Banged-up Duke thumps Wake Forest 94-51

Duke guard Grayson Allen goes up and over Wake Forest guard Mitchell Wilbekin in the first half to score two of his 19 points. .
Duke guard Grayson Allen goes up and over Wake Forest guard Mitchell Wilbekin in the first half to score two of his 19 points. . cliddy@newsobserver.com

With just eight scholarship players – and almost as many banged up ankles – Duke coach Mike Krzyzewski has ditched the cliche and told his players to bring their egos with them to the floor.

It worked Wednesday night against Wake Forest, as Duke dealt the Deacons a 94-51 beatdown. It was Wake Forest’s third-most lopsided loss ever and the worst since 1945.

“Kind of a simple game to talk about,” Wake Forest coach Danny Manning said. “Duke came out with a lot of energy and a lot of effort and played exceptionally well, and we had a very disappointing showing.”

And the No. 3 Blue Devils (27-3, 14-3 ACC) cruised to victory without major contributions from their two hottest offensive players of late, Jahlil Okafor and Quinn Cook. Okafor drew two early fouls and was able to rest much of the second half, and he finished with just two attempts from the field and six points – his first game not in double figures. Cook, meanwhile, finished with 13 points on senior night.

Instead, it was Matt Jones and Grayson Allen carrying the scoring load against Wake Forest (13-17, 5-12). Allen eclipsed his career high in the first half, with 19 points in nine minutes, and the freshman finished with 27 points. Matt Jones, a sophomore, added 17 points of his own.

“We have guys with a lot of fire,” Matt Jones said. “Coach tells everyone to bring their egos. We’re all good players.”

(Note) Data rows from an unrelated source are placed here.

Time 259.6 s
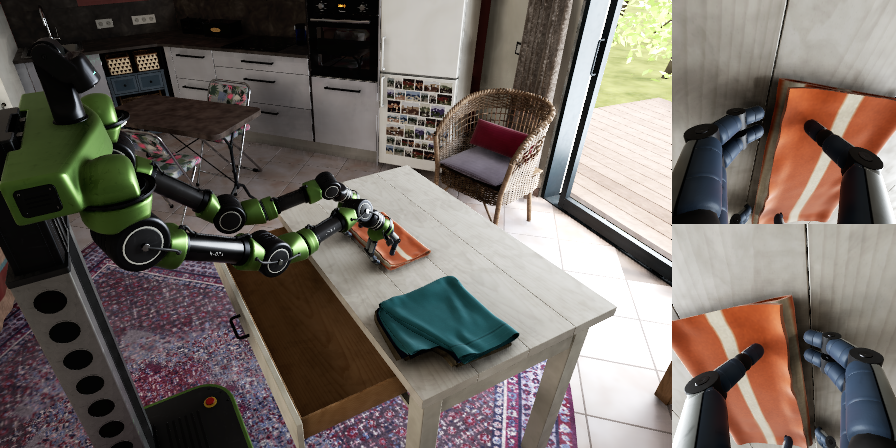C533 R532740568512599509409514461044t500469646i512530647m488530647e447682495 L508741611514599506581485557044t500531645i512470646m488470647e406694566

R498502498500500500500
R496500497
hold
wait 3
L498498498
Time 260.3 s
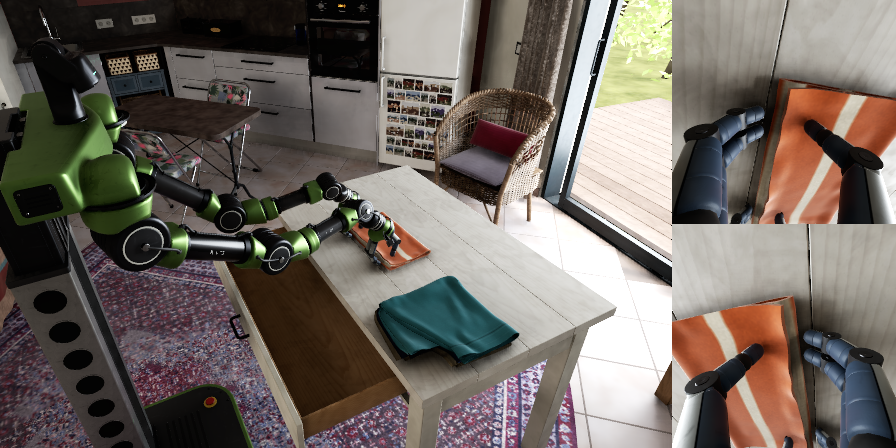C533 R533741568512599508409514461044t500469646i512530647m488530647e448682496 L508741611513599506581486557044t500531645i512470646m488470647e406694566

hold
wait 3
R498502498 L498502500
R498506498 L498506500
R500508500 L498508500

Yes, Jones said, life is easier, offensively at least, for the rest of the Blue Devils when Okafor is scoring 30 points, like he did to carry the team to an overtime win at Virginia Tech last week. But it’s not necessary – that’s Krzyzewski’s point about the egos.

It was as ugly as it appeared for the Deacons (13-17, 5-12 ACC), as they had more turnovers (16) than points in the first 20 minutes, trailing 52-15 at the half. There was a 19-0 run for Duke and a 12-0 start to the game. Wake Forest’s first eight possessions went as follows: turnover, miss, turnover, charge, miss, miss, miss, (miss both free-throw attempts as a result of a flagrant foul on Okafor), turnover.

The first half ended in fitting fashion, too: Tyus Jones heaved up a 25-foot prayer at the buzzer – and it swished in as he was fouled by Madison Jones. Tyus made the free throw with to complete the four-point play, giving the Blue Devils an insurmountable 52-15 lead after 20 minutes. Even if the Blue Devils had gone scoreless in the second half, they still would have outscored the Deacons.

It was quite different than the teams’ first meeting on the season, the second game of the ACC season in Winston-Salem. That was the first time Duke was tested late in a game, and the Blue Devils left with a 73-65 win.

“As a team, coming in, we knew we owed Wake Forest,” Matt Jones said. “We didn’t play the way we wanted to down there. We just wanted to continue to show people that we could play defense and continue to get better. Obviously, we can’t get better in practice because of the numbers, so we try to use games and workouts to our advantage.”

The Blue Devils’ depth issues continued to grow Wednesday, as both Justise Winslow and Amile Jefferson had to leave the game with ankle issues. Both returned, but that does make it five of eight scholarship players who have turned an ankle in the past month – Okafor, Cook, Allen, Jefferson, and Winslow.

“The good thing is ankles are better than knees, so let’s hope that it works out that way,” Krzyzewski said.

Otherwise those who remain may need to find bigger egos to fill the void.